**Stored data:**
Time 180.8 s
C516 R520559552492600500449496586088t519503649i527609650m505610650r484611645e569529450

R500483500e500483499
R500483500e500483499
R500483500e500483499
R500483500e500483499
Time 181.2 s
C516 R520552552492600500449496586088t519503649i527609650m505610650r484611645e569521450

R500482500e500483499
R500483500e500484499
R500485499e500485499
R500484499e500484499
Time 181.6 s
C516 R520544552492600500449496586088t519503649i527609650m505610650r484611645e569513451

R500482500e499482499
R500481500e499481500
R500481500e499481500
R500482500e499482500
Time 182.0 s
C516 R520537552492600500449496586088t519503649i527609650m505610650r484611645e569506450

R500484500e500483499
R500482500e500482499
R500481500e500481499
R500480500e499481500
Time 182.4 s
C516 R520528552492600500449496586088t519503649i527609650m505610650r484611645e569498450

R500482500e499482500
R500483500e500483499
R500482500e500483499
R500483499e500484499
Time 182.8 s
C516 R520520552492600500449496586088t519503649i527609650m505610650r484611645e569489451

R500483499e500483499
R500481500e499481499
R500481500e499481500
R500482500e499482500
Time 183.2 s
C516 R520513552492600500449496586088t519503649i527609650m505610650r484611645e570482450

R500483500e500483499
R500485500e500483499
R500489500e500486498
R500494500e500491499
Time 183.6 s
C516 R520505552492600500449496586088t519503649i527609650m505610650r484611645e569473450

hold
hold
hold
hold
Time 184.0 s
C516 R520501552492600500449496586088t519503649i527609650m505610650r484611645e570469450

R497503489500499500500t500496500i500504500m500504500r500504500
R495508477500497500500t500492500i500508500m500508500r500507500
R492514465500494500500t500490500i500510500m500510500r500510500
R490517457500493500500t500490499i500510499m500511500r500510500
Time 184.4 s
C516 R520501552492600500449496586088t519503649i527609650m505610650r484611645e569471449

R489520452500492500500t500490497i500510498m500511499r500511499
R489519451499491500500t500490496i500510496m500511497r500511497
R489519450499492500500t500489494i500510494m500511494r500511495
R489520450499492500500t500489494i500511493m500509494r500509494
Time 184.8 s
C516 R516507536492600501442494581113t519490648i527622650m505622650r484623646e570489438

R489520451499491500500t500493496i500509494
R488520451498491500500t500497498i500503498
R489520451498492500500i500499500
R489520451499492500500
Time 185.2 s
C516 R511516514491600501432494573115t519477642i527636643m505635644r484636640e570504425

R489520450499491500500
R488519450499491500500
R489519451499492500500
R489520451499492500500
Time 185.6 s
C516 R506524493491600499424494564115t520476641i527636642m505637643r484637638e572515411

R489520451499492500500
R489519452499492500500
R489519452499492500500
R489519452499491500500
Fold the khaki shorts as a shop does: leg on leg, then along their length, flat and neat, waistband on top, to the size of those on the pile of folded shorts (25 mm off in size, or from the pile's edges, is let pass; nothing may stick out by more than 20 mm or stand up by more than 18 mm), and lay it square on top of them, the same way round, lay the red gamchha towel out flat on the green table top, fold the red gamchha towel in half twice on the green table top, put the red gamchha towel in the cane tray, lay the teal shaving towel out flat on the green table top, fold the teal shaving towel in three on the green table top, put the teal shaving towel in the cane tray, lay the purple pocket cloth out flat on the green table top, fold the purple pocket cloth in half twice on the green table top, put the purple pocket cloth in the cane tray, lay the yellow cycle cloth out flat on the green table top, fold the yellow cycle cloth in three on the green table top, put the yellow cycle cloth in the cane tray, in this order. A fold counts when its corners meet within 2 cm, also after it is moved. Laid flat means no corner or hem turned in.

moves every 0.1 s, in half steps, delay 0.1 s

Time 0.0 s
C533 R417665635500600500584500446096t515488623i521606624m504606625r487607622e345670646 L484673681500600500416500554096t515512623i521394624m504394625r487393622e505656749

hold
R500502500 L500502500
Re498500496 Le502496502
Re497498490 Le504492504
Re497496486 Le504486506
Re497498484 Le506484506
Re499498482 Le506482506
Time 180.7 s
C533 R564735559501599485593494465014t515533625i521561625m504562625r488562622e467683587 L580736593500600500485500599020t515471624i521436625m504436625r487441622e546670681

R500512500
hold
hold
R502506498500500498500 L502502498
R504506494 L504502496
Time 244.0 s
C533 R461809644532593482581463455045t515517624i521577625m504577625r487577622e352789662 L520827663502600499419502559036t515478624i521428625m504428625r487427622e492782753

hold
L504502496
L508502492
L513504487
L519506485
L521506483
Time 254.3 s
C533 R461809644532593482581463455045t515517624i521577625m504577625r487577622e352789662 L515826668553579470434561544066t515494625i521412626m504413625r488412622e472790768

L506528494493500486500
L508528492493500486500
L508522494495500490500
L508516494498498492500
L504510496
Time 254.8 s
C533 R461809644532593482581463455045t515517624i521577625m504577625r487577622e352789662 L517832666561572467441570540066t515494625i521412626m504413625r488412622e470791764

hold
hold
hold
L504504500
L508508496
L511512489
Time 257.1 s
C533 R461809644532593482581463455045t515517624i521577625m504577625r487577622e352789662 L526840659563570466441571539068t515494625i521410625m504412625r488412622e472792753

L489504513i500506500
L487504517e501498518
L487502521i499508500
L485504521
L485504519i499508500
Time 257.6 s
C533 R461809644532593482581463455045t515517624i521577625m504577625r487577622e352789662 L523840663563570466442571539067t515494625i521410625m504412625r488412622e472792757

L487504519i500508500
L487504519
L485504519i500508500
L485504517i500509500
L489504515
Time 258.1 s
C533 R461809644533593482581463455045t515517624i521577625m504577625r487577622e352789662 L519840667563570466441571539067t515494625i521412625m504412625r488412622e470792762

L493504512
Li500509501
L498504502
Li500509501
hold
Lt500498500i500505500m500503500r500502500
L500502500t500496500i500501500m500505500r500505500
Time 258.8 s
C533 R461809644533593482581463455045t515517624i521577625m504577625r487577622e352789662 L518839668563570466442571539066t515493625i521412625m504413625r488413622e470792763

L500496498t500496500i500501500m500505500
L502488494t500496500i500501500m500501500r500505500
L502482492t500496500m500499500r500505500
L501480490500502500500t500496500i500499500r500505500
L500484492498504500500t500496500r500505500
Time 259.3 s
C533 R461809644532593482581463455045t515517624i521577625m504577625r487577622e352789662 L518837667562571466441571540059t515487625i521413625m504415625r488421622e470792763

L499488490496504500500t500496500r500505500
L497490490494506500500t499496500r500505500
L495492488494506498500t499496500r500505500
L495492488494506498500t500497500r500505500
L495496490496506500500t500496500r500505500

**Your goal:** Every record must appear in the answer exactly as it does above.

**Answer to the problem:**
Time 180.8 s
C516 R520559552492600500449496586088t519503649i527609650m505610650r484611645e569529450

R500483500e500483499
R500483500e500483499
R500483500e500483499
R500483500e500483499
Time 181.2 s
C516 R520552552492600500449496586088t519503649i527609650m505610650r484611645e569521450

R500482500e500483499
R500483500e500484499
R500485499e500485499
R500484499e500484499
Time 181.6 s
C516 R520544552492600500449496586088t519503649i527609650m505610650r484611645e569513451

R500482500e499482499
R500481500e499481500
R500481500e499481500
R500482500e499482500
Time 182.0 s
C516 R520537552492600500449496586088t519503649i527609650m505610650r484611645e569506450

R500484500e500483499
R500482500e500482499
R500481500e500481499
R500480500e499481500
Time 182.4 s
C516 R520528552492600500449496586088t519503649i527609650m505610650r484611645e569498450

R500482500e499482500
R500483500e500483499
R500482500e500483499
R500483499e500484499
Time 182.8 s
C516 R520520552492600500449496586088t519503649i527609650m505610650r484611645e569489451

R500483499e500483499
R500481500e499481499
R500481500e499481500
R500482500e499482500
Time 183.2 s
C516 R520513552492600500449496586088t519503649i527609650m505610650r484611645e570482450

R500483500e500483499
R500485500e500483499
R500489500e500486498
R500494500e500491499
Time 183.6 s
C516 R520505552492600500449496586088t519503649i527609650m505610650r484611645e569473450

hold
hold
hold
hold
Time 184.0 s
C516 R520501552492600500449496586088t519503649i527609650m505610650r484611645e570469450

R497503489500499500500t500496500i500504500m500504500r500504500
R495508477500497500500t500492500i500508500m500508500r500507500
R492514465500494500500t500490500i500510500m500510500r500510500
R490517457500493500500t500490499i500510499m500511500r500510500
Time 184.4 s
C516 R520501552492600500449496586088t519503649i527609650m505610650r484611645e569471449

R489520452500492500500t500490497i500510498m500511499r500511499
R489519451499491500500t500490496i500510496m500511497r500511497
R489519450499492500500t500489494i500510494m500511494r500511495
R489520450499492500500t500489494i500511493m500509494r500509494
Time 184.8 s
C516 R516507536492600501442494581113t519490648i527622650m505622650r484623646e570489438

R489520451499491500500t500493496i500509494
R488520451498491500500t500497498i500503498
R489520451498492500500i500499500
R489520451499492500500
Time 185.2 s
C516 R511516514491600501432494573115t519477642i527636643m505635644r484636640e570504425

R489520450499491500500
R488519450499491500500
R489519451499492500500
R489520451499492500500
Time 185.6 s
C516 R506524493491600499424494564115t520476641i527636642m505637643r484637638e572515411

R489520451499492500500
R489519452499492500500
R489519452499492500500
R489519452499491500500
Fold the khaki shorts as a shop does: leg on leg, then along their length, flat and neat, waistband on top, to the size of those on the pile of folded shorts (25 mm off in size, or from the pile's edges, is let pass; nothing may stick out by more than 20 mm or stand up by more than 18 mm), and lay it square on top of them, the same way round, lay the red gamchha towel out flat on the green table top, fold the red gamchha towel in half twice on the green table top, put the red gamchha towel in the cane tray, lay the teal shaving towel out flat on the green table top, fold the teal shaving towel in three on the green table top, put the teal shaving towel in the cane tray, lay the purple pocket cloth out flat on the green table top, fold the purple pocket cloth in half twice on the green table top, put the purple pocket cloth in the cane tray, lay the yellow cycle cloth out flat on the green table top, fold the yellow cycle cloth in three on the green table top, put the yellow cycle cloth in the cane tray, in this order. A fold counts when its corners meet within 2 cm, also after it is moved. Laid flat means no corner or hem turned in.

moves every 0.1 s, in half steps, delay 0.1 s

Time 0.0 s
C533 R417665635500600500584500446096t515488623i521606624m504606625r487607622e345670646 L484673681500600500416500554096t515512623i521394624m504394625r487393622e505656749

hold
R500502500 L500502500
Re498500496 Le502496502
Re497498490 Le504492504
Re497496486 Le504486506
Re497498484 Le506484506
Re499498482 Le506482506
Time 180.7 s
C533 R564735559501599485593494465014t515533625i521561625m504562625r488562622e467683587 L580736593500600500485500599020t515471624i521436625m504436625r487441622e546670681

R500512500
hold
hold
R502506498500500498500 L502502498
R504506494 L504502496
Time 244.0 s
C533 R461809644532593482581463455045t515517624i521577625m504577625r487577622e352789662 L520827663502600499419502559036t515478624i521428625m504428625r487427622e492782753

hold
L504502496
L508502492
L513504487
L519506485
L521506483
Time 254.3 s
C533 R461809644532593482581463455045t515517624i521577625m504577625r487577622e352789662 L515826668553579470434561544066t515494625i521412626m504413625r488412622e472790768

L506528494493500486500
L508528492493500486500
L508522494495500490500
L508516494498498492500
L504510496
Time 254.8 s
C533 R461809644532593482581463455045t515517624i521577625m504577625r487577622e352789662 L517832666561572467441570540066t515494625i521412626m504413625r488412622e470791764

hold
hold
hold
L504504500
L508508496
L511512489
Time 257.1 s
C533 R461809644532593482581463455045t515517624i521577625m504577625r487577622e352789662 L526840659563570466441571539068t515494625i521410625m504412625r488412622e472792753

L489504513i500506500
L487504517e501498518
L487502521i499508500
L485504521
L485504519i499508500
Time 257.6 s
C533 R461809644532593482581463455045t515517624i521577625m504577625r487577622e352789662 L523840663563570466442571539067t515494625i521410625m504412625r488412622e472792757

L487504519i500508500
L487504519
L485504519i500508500
L485504517i500509500
L489504515
Time 258.1 s
C533 R461809644533593482581463455045t515517624i521577625m504577625r487577622e352789662 L519840667563570466441571539067t515494625i521412625m504412625r488412622e470792762

L493504512
Li500509501
L498504502
Li500509501
hold
Lt500498500i500505500m500503500r500502500
L500502500t500496500i500501500m500505500r500505500
Time 258.8 s
C533 R461809644533593482581463455045t515517624i521577625m504577625r487577622e352789662 L518839668563570466442571539066t515493625i521412625m504413625r488413622e470792763

L500496498t500496500i500501500m500505500
L502488494t500496500i500501500m500501500r500505500
L502482492t500496500m500499500r500505500
L501480490500502500500t500496500i500499500r500505500
L500484492498504500500t500496500r500505500
Time 259.3 s
C533 R461809644532593482581463455045t515517624i521577625m504577625r487577622e352789662 L518837667562571466441571540059t515487625i521413625m504415625r488421622e470792763

L499488490496504500500t500496500r500505500
L497490490494506500500t499496500r500505500
L495492488494506498500t499496500r500505500
L495492488494506498500t500497500r500505500
L495496490496506500500t500496500r500505500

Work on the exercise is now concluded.